On Reconciling Patchy Microspatial Distributions with Competition Models

Abstract

A model focused on competition among periodical cicadas was proposed, which partitions the conventional competition coefficients into 3 components: how the nymphs affect each other, where they are located, and the disparity between fecundities. The 2nd component depends on having measured the microspatial distribution and determining the degree of patchiness, gij, both between and within species [Magicicada septendecim, M. cassini and M. septendecula]. In a patchy distribution, a nymph of species i encounters more nymphs of its own species, and either more or fewer nymphs of species j, than it would encounter in a random distribution. It is as though the environment contained not nj nymphs of species j, but gijnj nymphs, where gij is the measure of interspecies patchiness given by Lloyd (1967). Making that substitution enables the second component to be defined. The carrying capacity for nymphs of species i is seen to be not ki, but something lower, namely ki/gii, because the patchy microspatial distribution means that the environment is being underutilized.

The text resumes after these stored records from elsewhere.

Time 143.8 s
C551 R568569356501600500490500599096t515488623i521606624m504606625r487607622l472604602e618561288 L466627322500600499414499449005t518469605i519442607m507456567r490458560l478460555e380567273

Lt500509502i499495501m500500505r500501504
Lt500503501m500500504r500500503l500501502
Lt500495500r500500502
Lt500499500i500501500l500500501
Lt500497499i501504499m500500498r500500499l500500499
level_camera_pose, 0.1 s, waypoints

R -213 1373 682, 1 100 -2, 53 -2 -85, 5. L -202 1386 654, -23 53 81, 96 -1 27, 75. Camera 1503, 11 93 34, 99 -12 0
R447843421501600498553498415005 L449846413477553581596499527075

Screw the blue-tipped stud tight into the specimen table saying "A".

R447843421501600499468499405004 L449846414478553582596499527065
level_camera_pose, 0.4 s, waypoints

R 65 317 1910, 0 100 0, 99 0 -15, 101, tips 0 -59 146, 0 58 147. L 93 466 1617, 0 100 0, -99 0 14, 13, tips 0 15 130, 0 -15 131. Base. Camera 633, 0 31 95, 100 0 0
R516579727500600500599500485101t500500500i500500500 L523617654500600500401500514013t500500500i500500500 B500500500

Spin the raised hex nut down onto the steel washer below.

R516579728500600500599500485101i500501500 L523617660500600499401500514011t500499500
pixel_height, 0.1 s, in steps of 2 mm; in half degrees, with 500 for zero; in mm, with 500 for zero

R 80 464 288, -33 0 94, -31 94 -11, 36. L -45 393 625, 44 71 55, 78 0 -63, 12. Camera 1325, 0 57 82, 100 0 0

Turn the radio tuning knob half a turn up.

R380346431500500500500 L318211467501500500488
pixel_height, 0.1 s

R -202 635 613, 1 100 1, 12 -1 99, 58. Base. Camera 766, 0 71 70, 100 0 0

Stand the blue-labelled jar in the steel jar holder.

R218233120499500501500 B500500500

A useful way to summarize the information contained in the (partitioned) competition coefficients is to diagram the set of carrying capacities for which all species are K-compatible vs. sets where only 1, 2, etc. species would be expected to persist. In this example of periodical cicadas all 3 spp. should not be able to come to a neighborhood-stable equilibrium, even in disturbed habitats, unless the carrying capacities of M. septendecim and M. septendecula are both substantially lower than for M. cassini. By computer simulation global stability can be determined for each combination of possible carrying capacities and this information can be incorporated into the same diagram. The idea of substituting gijnj for nj should have wide applicability as a way of incorporating the patchy microspatial pattern into a competition model.